The latest tag should always be updated, and we should only have one. Commit hash tags are useful for referencing specific versions, but since they can accumulate over time, we can remove old commit tags, and lastly, we can add versioning to our tags, however, we should also remove them when no longer used.
Automating Cleanup

We can leverage registry features, such as Google Artifact Registry, Docker Hub, etc, if they provide features to manage and delete unused or old tags automatically. The policies can range from old tags after a specific period or when the number of tags exceeds a certain threshold. The second options would be a custom script, this is what we will do, we can run checks on Image age, number of tags, or tags associated with unmerged or stale branches.
Best Practices for Cleanup

We should keep the latest and stable versions, so that you have the latest and also some image you can roll-back to. Automate cleanup based on usage, only keep images that are actively used in deployments or are tagged as critical releases.

CRON GitHub Action

First of all, we will assume we have a scripts folder at .github so that we put in scripts that actions might want to run:

.github/
  workflows/
    cleanup-image-registry.yml
  scripts/
    image-cleanup.sh

This is the action itself:

name: CRON Job to Housekeep Google Artifact Registry

on:
  workflow_dispatch: (1)
  schedule:
    - cron: '0 0 * * *'  # Runs daily at midnight UTC (2)

jobs:
  connect-setup-and-run-script:
    name: Connect and Setup Google Cloud
    runs-on: ubuntu-latest

    steps:
      # Checkout the repository
      - name: Checkout code
        uses: actions/checkout@v3

      # Set up Google Cloud authentication
      - name: Authenticate to Google Cloud
        uses: google-github-actions/auth@v2
        with:
          credentials_json: ${{ secrets.GCP_SA_KEY }} # JSON key for GCP service account

      # Set up Google Cloud SDK
      - name: Set up Google Cloud SDK
        uses: google-github-actions/setup-gcloud@v2

      # Run the script from the .github/scripts folder
      - name: Run custom script
        env: (3)
          SERVICE_NAME: 'kakeibro-api' # Cloud Run service name
          REGION: 'us-central1' # Cloud Run region (e.g., us-central1)
          PROJECT_ID: ${{ secrets.PROJECT_ID }}
          REPOSITORY_NAME: ${{ secrets.REPOSITORY_NAME }}
          IMAGE_NAME: ${{ secrets.IMAGE_NAME }}

        run: |
          chmod +x .github/scripts/image-cleanup.sh (4)
          .github/scripts/image-cleanup.sh (5)
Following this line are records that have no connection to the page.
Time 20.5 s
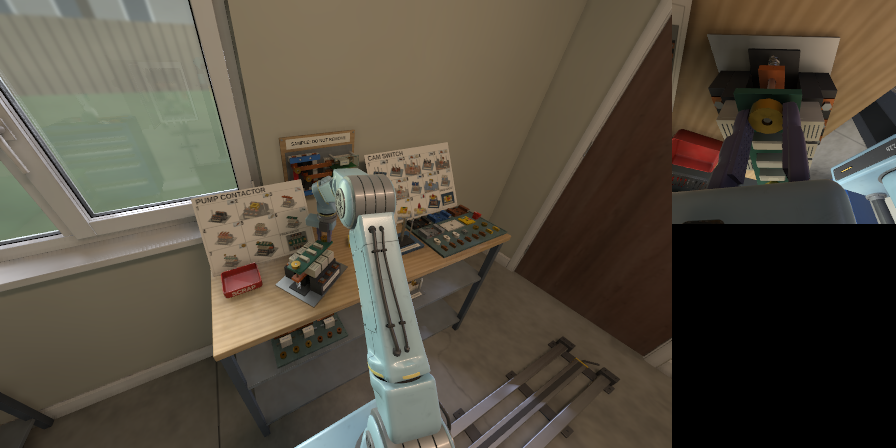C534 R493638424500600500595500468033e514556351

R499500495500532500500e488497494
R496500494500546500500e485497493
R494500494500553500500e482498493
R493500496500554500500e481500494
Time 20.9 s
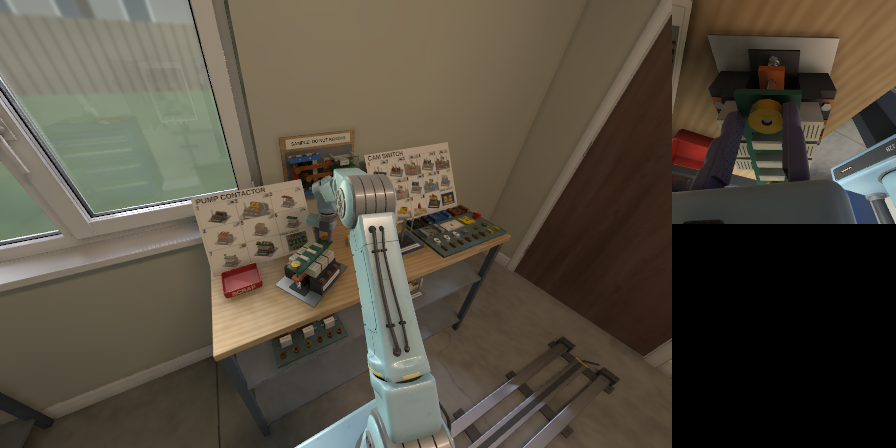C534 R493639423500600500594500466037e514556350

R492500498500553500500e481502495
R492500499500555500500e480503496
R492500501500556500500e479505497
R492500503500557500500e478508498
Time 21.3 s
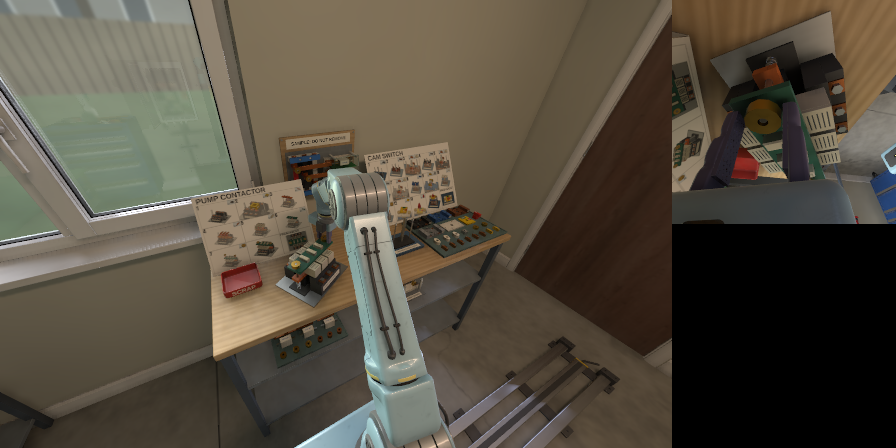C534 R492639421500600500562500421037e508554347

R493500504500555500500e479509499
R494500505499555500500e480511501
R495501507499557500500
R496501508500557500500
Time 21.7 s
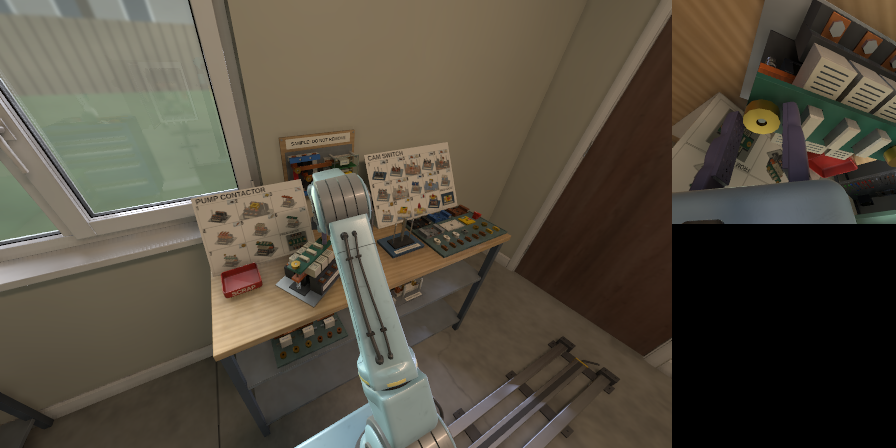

1	If `workflow_dispatch` is stated under the trigger conditions of the action, it will allow for us to head to the Actios tab at the repo level and click a button to trigger it manually.
2	GitHub Actions can be configured to run on a CRON manner, great for periodic jobs that should run even when we are not there. In our case we will always clean up the gcloud artifact registry at midnight, and we will only keep the last 2 images alive. Remember that we have 2 tags that are the same image, meaning that `latest` will take one space, and the following two will be the latest image’s commit tag and the previous commit’s tag. So we are keeping in essence a latest and one previous version backup. However, since at a physical level, we are not generating 2 images, if we query through `gcloud artifacts docker images list` we will only be seeing one artifact (but that might have two tags attached to it).
3	Just we keep security in mind and good practices in here as well, we can declare env variables at a specific step of a job, and so that Github obfuscates values that might come from the secrets vault, we have to assign them like this.
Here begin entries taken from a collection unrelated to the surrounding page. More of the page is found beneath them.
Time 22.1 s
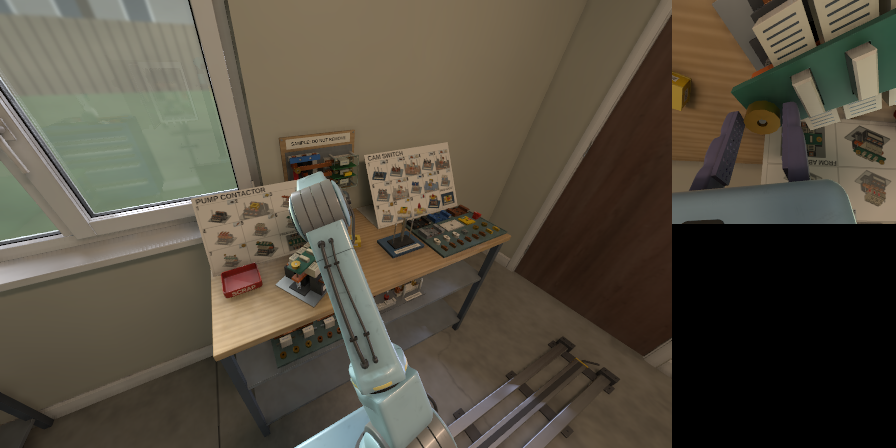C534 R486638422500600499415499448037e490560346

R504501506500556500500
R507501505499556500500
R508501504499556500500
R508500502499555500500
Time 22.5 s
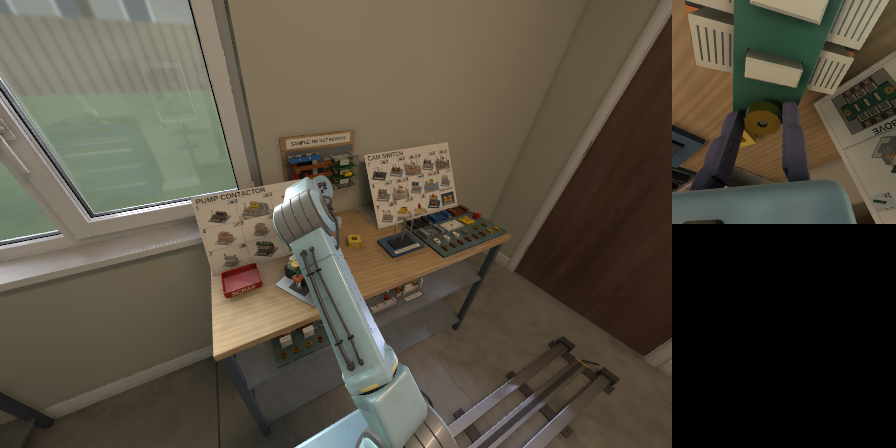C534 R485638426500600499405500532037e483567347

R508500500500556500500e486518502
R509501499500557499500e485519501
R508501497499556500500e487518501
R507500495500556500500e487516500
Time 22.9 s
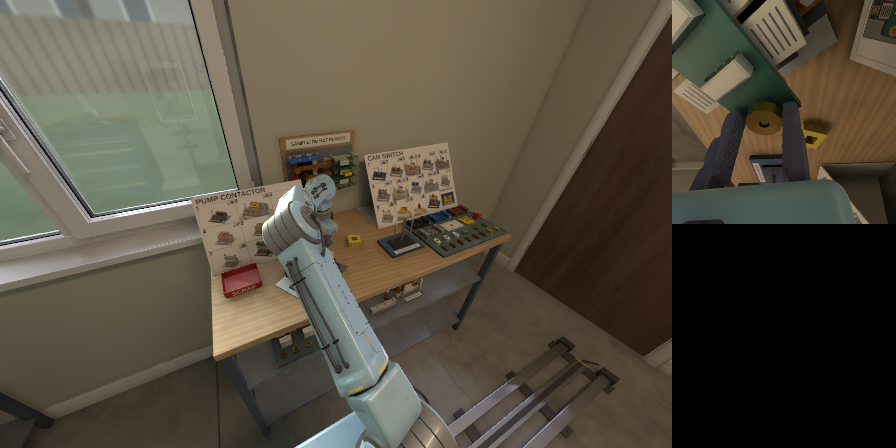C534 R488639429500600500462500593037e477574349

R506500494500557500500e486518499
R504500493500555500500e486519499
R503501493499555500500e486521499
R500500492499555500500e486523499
And the specific script is:

#!/bin/bash

# Variables
SERVICE_NAME=$SERVICE_NAME (1)
REGION=$REGION
PROJECT_ID=$PROJECT_ID
REPOSITORY_NAME=$REPOSITORY_NAME
IMAGE_NAME=$IMAGE_NAME
ARTIFACT_REGISTRY=$ARTIFACT_REGISTRY

# Authenticate to Google Cloud (already done in the workflow, but included for completeness)
echo "Authenticating to Google Cloud..."
gcloud auth activate-service-account --key-file=$GOOGLE_APPLICATION_CREDENTIALS (2)

# Get the list of tags for the specified package, sorted by creation time in descending order
echo "Fetching tags for package..."
FULL_NAME="$ARTIFACT_REGISTRY/$PROJECT_ID/$REPOSITORY_NAME/$IMAGE_NAME" (3)
IMAGES=$(gcloud artifacts docker images list $FULL_NAME \ (4)
  --project=$PROJECT_ID \
  --format="value(DIGEST)" \ (5)
  --sort-by="~CREATE_TIME") (6)

# Convert the list of digests into an array
IMAGE_ARRAY=($IMAGES)

# Check if there are more than 2 images
if [ ${#IMAGE_ARRAY[@]} -gt 2 ]; then
  echo "Found ${#IMAGE_ARRAY[@]} images. Keeping the 2 most recent ones and deleting the rest..."
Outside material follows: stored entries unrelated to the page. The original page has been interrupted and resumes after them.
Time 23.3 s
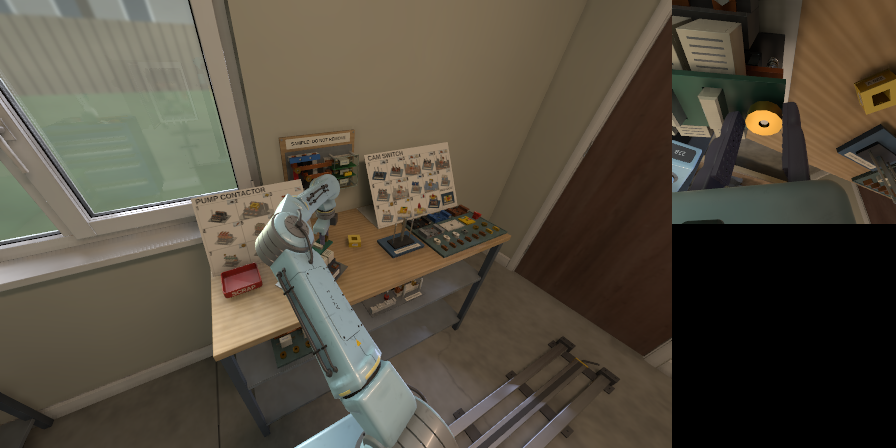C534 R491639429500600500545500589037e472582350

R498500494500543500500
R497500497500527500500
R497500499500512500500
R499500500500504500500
  # Loop through the tags, skipping the first 2 (most recent)
  for ((i=2; i<${#IMAGE_ARRAY[@]}; i++)); do
    DIGEST=${IMAGE_ARRAY[$i]}
    echo "Deleting image: $DIGEST"
    gcloud artifacts docker images delete "$FULL_NAME@$DIGEST" \ (7)
      --project=$PROJECT_ID \
      --quiet \
      --delete-tags
  done
else
  echo "Only ${#IMAGE_ARRAY[@]} tags found. No cleanup needed."
fi

echo "Cleanup complete!"

1	Just so that the script gets access to the upstream env variables we need to make this assignment (for all variables).
2	Luckily, we get access to the env variable with our google credentials, this should be populated already due to the previous steps that ran before this script. (In case this needs to be leveraged elsewhere, be sure to be logged into GCloud before trying to run this script)
3	We build the full path to the image at the repository level (notice how this is the same path that we use when pushing an image on the `master-push` action).
4	The same repository name that we have under secrets, this is the root that we created at the Artifact Registry level, from there on we have to build the path all the way to the specific image that will be used by Cloud Run to spin up an instance.
5	Part of glcloud’s docs references the idea that we can both just get specific fields of the whole payload, in this case we just want the digest to point specifically to it.
6	Part of conventions by gcloud allows for us to feed a sorting field reference and with the tilde `~` we can invert the default ascending so that we start from the 2nd newest onwards. Also, the `gcloud` command outputs two lines before the digests, or well it seems like it, but we don’t have to worry about that, if we try to pipe anything to the output it will only output the digests separated by new lines.
7	And so we will get the digest’s for each docker image that’s hosted, and we will only keep the last 2 images (the last one that was pushed and that should be on our Cloud Run instance and a previous version as a backup). Any other image will be deleted, and no trace should be left behind. Note: One small thing to take into account is that layers might be present at the registy level, and other things specific to the inner-workings, so you might see listed way more artifacts than the titular 2 we decided to keep. But don’t try to delete them manually, there are alerts for some of them also in place, but if we delete things without really knowing what they are, we might break other services. However, it’s worth noting that provenance is part of what generates untagged extra artifacts.

Since pipelines (at least most of the time should) run on a Linux build machine, we will have to leverage bash scripts and linux specific commands when automating our process.